The more supplemental sets that are added to Arena, the more painful the Arena economy becomes to players. While Standard is good at the moment, its track record over the past couple of years hasn't been great, which makes Historic (as the only other non-Brawl format available on Arena at all times) extremely important to the client's overall health and success. Sadly, Wizards is not only pricing free-to-play players out of the format but also doing its best to price whales who are willing to spend a lot of money to play Magic Arena out of the format as well. 

For Arena to succeed in the long term, it needs Historic and, hopefully, eventually other eternal formats as well, not just to exist but to thrive. For non-Standard formats to thrive, Arena needs to fix its economy in general, but especially in regard to supplemental products. Giving players agency to control their own collection with some sort of dusting or trading system is the ideal solution, although this was the obvious and ideal solution back when Magic Arena was created a few years ago, and Wizards chose to go another, much less player-friendly direction, which probably means it's unlikely for Wizards to change course now. If dusting and / or trading is off the table, then at the very least, Wizards needs to expand duplicate protection to cover reprints and either lower the cost of non-Standard sets or greatly increase the amount of free rewards for such sets (rather than reducing them, as we saw with Kaladesh Remastered, where the promo code TryKaladesh only offered a single booster pack, rather than the traditional three). 
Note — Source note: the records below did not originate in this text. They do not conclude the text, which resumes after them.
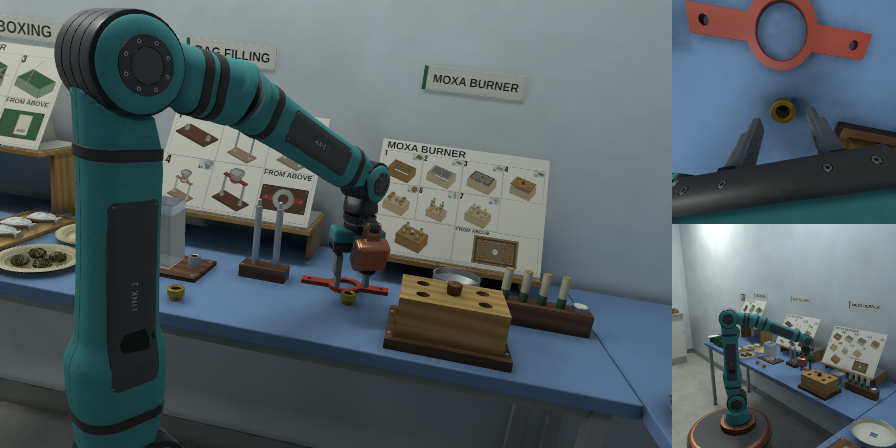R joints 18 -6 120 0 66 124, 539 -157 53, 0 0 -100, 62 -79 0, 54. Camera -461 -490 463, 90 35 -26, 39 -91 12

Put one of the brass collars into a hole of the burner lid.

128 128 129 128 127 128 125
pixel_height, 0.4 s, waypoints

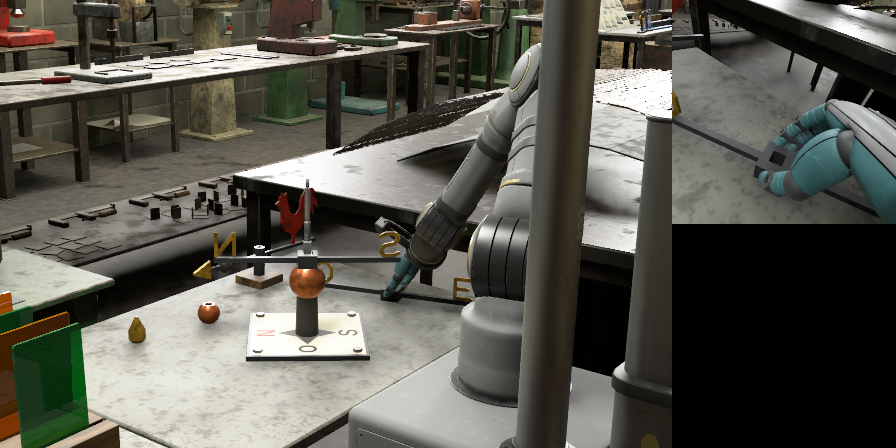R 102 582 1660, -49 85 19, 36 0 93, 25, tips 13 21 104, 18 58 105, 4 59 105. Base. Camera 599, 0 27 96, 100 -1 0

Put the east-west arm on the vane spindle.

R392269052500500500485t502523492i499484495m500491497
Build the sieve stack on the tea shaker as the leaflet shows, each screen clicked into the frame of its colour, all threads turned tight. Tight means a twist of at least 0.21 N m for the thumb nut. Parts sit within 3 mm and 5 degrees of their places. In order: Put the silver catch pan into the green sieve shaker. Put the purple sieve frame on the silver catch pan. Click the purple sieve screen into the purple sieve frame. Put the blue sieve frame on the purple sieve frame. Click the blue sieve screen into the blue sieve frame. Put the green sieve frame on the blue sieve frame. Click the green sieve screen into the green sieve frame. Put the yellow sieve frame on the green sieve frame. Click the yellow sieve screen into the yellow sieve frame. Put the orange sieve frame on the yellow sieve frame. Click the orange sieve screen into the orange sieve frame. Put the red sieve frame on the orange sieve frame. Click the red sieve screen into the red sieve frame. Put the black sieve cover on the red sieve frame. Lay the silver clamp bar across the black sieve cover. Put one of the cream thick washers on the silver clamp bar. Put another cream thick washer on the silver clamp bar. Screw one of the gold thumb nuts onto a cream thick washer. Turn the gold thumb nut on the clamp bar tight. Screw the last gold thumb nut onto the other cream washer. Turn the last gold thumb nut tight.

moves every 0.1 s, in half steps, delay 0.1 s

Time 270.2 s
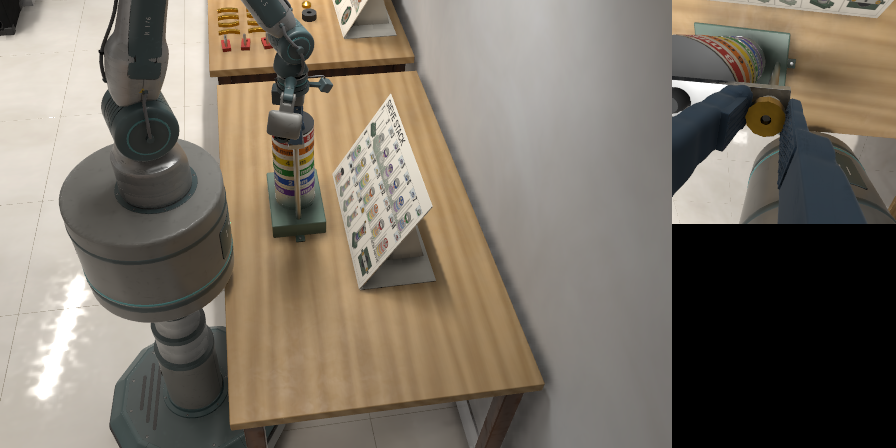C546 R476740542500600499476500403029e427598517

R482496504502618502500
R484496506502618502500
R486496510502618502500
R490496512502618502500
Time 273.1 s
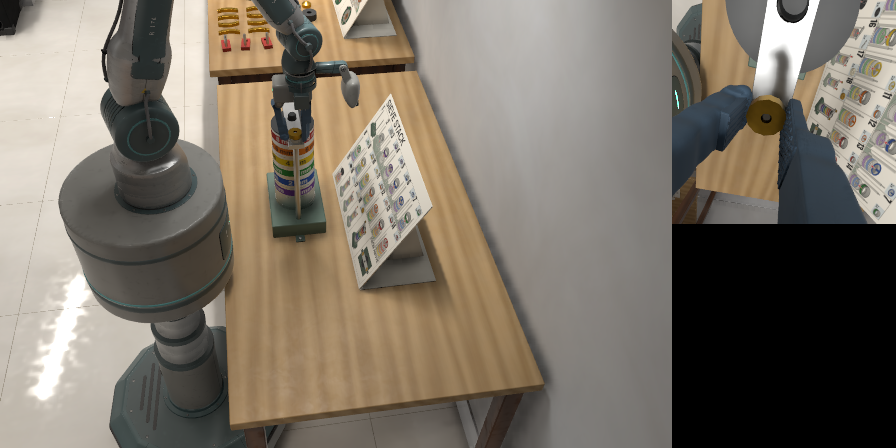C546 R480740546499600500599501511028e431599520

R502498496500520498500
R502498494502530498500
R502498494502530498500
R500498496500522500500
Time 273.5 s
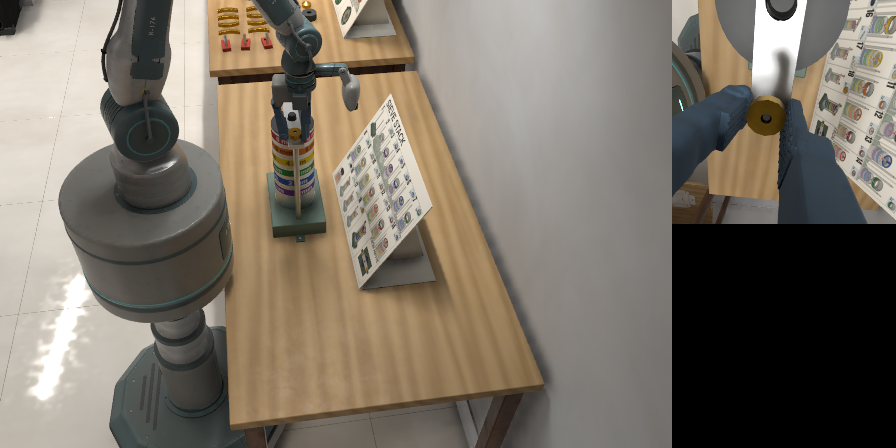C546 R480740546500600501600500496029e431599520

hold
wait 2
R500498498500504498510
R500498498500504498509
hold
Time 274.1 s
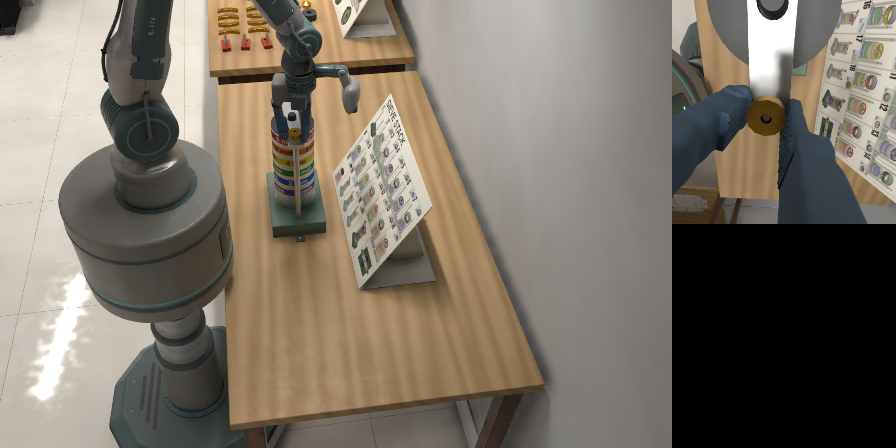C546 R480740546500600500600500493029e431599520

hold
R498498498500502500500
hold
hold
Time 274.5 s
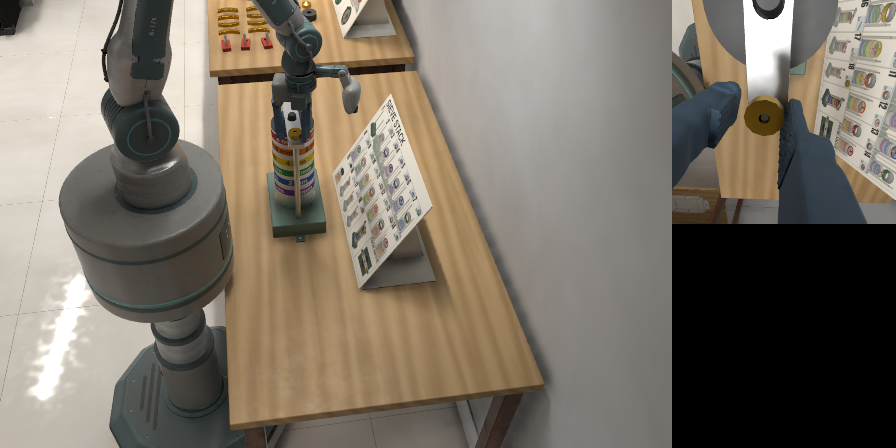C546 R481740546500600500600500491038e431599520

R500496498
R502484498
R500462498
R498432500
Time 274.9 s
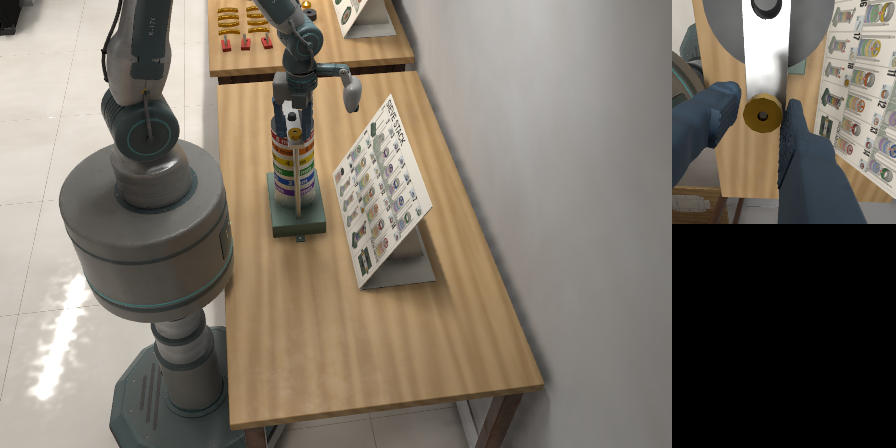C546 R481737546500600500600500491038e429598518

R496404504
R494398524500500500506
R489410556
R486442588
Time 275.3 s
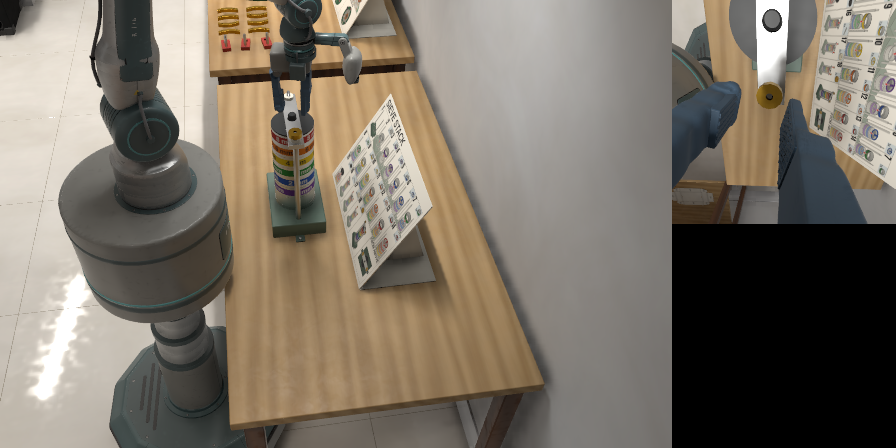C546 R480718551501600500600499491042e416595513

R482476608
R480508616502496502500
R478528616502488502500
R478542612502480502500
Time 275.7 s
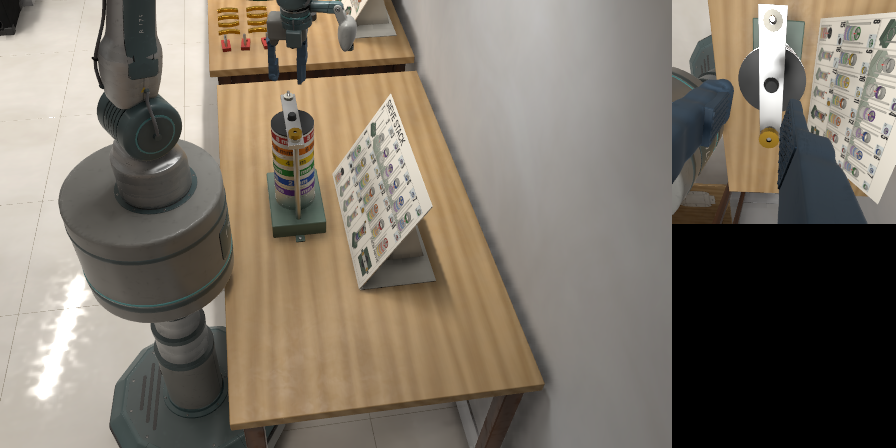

Something needs to change with the Magic Arena economy. There are more and more digital TCGs / CCGs being released. The level and quality of the competition keep increasing. While Magic has the advantage of 25 years of history and a very dedicated player base, this will only keep players playing (and spending insane money on) what is likely the most expensive card game on the market for so long, especially considering that Magic Arena is not just competing against outside non-Magic games but also against other ways of playing Magic that are significantly cheaper and offer significantly more utility and value to players.